For in the anti-Meme, one sees today as the last day one may have not on Earth, not when convenient, but ever.  If not ever, for this cannot be proven or disproven, then one holds one’s self to the structure of a decision on the matter to live as if there is nothing beyond this speck of breathing.  One invests the same totality whether an afterlife exists, for one has chosen and maybe delighted to be proven incorrect later, but nevertheless made the most of each day absent the vapid drain of worship and debate.

In the anti-Meme one is drawn to pay attention to one’s surroundings to see where one’s capability and availability fit into the puzzle not set upon the stage by a grand plan, but by the volition of all life including a worthy self.  Each is alone and choosing.  This majesty is the table of time knocking decision dominoes like a virus of mistakes and dumb luck to ram volition through systematic disparities to which one aids, acquiesces, and suffers. 

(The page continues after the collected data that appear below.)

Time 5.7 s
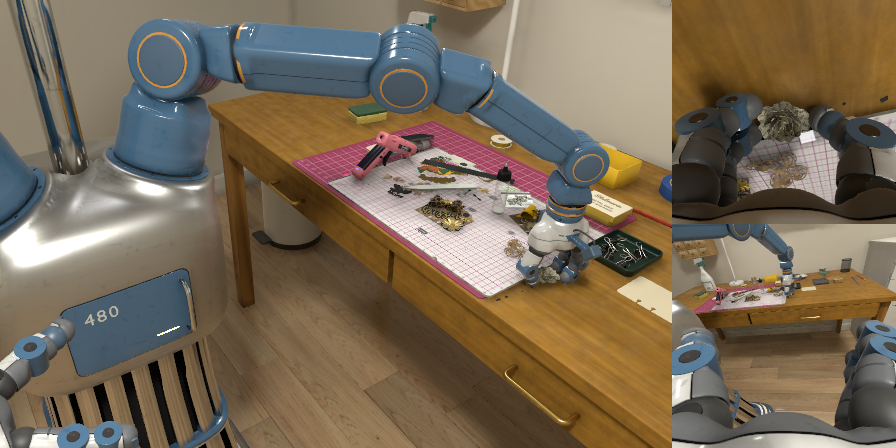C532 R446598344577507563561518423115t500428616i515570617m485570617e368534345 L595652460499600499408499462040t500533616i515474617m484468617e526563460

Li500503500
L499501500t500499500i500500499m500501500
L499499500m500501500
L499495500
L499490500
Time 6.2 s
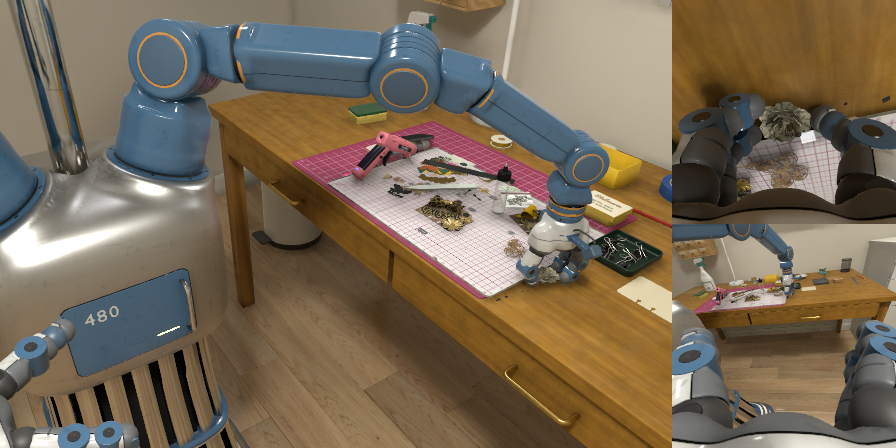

These are the cogs of community that life cannot be fair.  Fair is an illusion of the confluence of what one feels entitled, blessed, or cursed to endure based on the calculations of what one might experience if such fundamental accoutrements of self were different.  What if I were white, black, or brown?  What if I had a penis?  What if my genetic predecessors had copulated in a varied iterations to prompt my non-existence or if the ladder-rung combination of my combining parental gametes would have arranged in an alternative sequencing so that I was less like my older sister and more like my younger brother?  What if I knew her sacred words?  What if I was taller?  What if this subcutaneous fat did not demand this waist size?  What if my mother had not chosen suicide?  What if I had that abortion? 

These crimes of thought wanting to be who we are not or others to know what it would like to be who we feel we are parade and empower the Meme.  For the anti-Meme is not concerned with appearances, what was, how tough or easy only what one chooses to do in the now.  There is this moment, what did we do with it?  What are we doing with the next in the ungraspable present?